Le reazioni al suo articolo sono andate sostanzialmente in una direzione sola. Centinaia d’insulti e di prese in giro, come si può constatare scorrendo le risposte al tweet col quale l’autore ha lanciato il suo pezzo – per non parlare del celeberrimo ratio risposte/retweet/like del post in questione.

Nella suddetta bolla, le preoccupazioni di chi interviene sono tutte per lo spettacolo e per il divertimento, non per il virus. Normale quindi che, dopo l’annuncio della March Madness a porte chiuse, un tweet come quello qui sotto di Jon Rothstein – teso a sollevare problemi di equità sportiva – faccia il pieno di like (oltre 6mila) mentre la risposta sottostante di Bob Ryan – perfettamente assennata – riscuote più pernacchie che consensi.

Dopo il caso Gobert, le argomentazioni di Wolken smettono di essere tacciate come ridicole e pretestuose. O meglio, i discorsi sui social iniziano pian piano a cambiare di tono. Le tristi aritmetiche da scuola elementare che vorrebbero sminuire l’impatto del coronavirus, paragonando questo alla comune influenza o agli incidenti automobilistici, purtroppo non spariscono ma iniziano comunque a diradarsi.

Nel frattempo, in mezzo a tutto ciò, voci autorevoli fra addetti ai lavori e protagonisti del college basketball cominciano a pronunciarsi in maniera sempre più netta sul problema nelle ore che precedono il già citato domino dei tornei di conference. Qui sotto, gli esempi più significativi. I cori sul motivetto della overreaction non mancano, ma quantitativamente la differenza è abissale rispetto alle reazioni suscitate da Wolken e Ryan poco tempo addietro.

Niente March Madness: e ora che si fa?

Cancellata. Nessun rinvio, nessun “vedremo”, nessun “chissà forse”. La March Madness non s’ha da fare e basta. Cosa dura da digerire per tutti – giocatori, allenatori, appassionati – ma le dinamiche imprevedibili legate al contenimento del coronavirus non lasciano troppe speranze. Non ci sono ad ora orizzonti visibili per l’eventuale riorganizzazione di un torneo che coinvolge 68 squadre provenienti da tutti gli angoli di una nazione enorme. Un torneo che non si può tenere dopo che gli studenti si sono laureati o senza coordinazione con una NBA che, come tutte le leghe pro, sta navigando a vista. Sì, forse si poteva rinviare e poi vedere. Ma seriamente, quale sarebbe allora la prospettiva più realistica se non quella di continuare a illudersi inutilmente?

Fra gli atleti, l’amarezza è grande. Per i più, il Torneo Ncaa è un’opportunità che passa una volta sola. Inoltre si gioca al college per quattro anni al massimo: ogni momento di un senior year conta infinitamente per chi lo vive in prima persona.

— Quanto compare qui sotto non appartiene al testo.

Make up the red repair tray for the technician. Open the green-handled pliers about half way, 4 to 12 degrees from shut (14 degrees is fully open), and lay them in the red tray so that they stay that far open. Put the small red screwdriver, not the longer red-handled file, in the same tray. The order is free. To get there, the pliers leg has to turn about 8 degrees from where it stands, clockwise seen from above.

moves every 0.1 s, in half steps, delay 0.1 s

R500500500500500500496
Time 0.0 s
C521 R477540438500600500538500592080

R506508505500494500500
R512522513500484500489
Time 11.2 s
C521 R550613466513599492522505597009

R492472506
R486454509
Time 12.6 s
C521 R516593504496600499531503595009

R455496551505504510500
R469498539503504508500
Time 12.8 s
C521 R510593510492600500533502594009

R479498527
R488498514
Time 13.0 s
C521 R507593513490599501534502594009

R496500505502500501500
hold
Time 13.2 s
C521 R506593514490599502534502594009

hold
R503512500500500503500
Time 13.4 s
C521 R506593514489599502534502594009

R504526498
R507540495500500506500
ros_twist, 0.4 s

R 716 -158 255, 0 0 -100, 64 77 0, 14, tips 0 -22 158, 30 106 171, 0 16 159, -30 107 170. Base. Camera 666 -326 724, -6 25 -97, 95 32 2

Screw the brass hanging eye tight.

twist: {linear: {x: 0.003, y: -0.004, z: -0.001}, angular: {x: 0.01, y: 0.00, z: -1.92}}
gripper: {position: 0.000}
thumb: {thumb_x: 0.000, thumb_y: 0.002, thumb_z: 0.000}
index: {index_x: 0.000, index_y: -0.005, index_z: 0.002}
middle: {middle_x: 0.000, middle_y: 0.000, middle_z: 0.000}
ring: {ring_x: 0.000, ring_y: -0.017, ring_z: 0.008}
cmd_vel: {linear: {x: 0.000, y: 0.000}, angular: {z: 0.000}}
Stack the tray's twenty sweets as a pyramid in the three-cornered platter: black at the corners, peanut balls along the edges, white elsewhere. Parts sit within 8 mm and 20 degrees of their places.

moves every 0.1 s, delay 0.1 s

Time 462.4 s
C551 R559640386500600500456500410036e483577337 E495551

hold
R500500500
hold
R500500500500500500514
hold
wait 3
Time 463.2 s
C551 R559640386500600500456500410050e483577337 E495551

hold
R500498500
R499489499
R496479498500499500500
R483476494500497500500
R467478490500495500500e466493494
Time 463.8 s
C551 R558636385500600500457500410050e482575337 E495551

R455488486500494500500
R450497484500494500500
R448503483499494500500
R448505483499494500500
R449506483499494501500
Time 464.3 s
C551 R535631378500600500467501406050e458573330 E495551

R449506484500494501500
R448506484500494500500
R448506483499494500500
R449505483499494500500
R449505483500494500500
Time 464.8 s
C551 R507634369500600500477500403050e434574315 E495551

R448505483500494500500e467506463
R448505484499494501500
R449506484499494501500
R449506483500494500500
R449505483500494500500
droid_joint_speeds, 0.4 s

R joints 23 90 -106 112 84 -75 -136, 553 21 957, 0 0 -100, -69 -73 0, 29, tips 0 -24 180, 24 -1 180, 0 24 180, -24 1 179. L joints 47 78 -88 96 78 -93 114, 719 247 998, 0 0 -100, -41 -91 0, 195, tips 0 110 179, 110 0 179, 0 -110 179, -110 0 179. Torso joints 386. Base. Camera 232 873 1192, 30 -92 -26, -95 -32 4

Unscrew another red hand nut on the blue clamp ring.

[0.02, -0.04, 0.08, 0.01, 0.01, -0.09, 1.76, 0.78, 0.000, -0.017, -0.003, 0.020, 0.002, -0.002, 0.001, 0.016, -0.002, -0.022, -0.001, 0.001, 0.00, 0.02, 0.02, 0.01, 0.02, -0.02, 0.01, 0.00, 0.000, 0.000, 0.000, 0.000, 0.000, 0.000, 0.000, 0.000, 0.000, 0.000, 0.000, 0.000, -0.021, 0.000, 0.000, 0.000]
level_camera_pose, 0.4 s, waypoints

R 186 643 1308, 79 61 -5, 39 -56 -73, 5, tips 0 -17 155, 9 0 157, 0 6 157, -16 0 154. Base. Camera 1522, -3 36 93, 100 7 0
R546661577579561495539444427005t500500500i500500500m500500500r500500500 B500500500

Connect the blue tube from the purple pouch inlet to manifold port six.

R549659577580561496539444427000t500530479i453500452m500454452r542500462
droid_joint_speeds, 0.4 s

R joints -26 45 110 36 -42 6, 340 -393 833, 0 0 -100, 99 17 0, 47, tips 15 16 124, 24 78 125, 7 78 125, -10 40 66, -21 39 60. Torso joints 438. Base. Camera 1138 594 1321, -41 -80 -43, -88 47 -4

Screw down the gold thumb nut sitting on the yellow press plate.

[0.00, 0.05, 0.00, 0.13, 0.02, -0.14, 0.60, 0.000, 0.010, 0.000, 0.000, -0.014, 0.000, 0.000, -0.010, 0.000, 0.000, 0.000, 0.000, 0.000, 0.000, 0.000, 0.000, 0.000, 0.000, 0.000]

La situazione generale però è ormai da tutti pienamente accettata nella sua gravità, anche al netto di qualche parziale perplessità.

L’eccezionalità dell’evento induce alcuni addetti ai lavori a proporre misure eccezionali per il futuro prossimo. Diversi allenatori vorrebbero un anno di eleggibilità extra per i senior. Mike Boynton (Oklahoma State) e Steve Forbes (ETSU) sono fra questi, come riferito da Goodman.

La proposta ha senso: chi non direbbe di sì subito, istintivamente? Però è tutto da vedere se la NCAA vorrà attuare una misura del genere e se, facendo questo, allargherà temporaneamente il numero di borse disponibili per i singoli programmi, in modo tale da non creare “ingorghi” coi freshmen in entrata.

Sono problemi che ovviamente ci interessano in quanto appassionati. Problemi però così minuscoli in un momento come questo.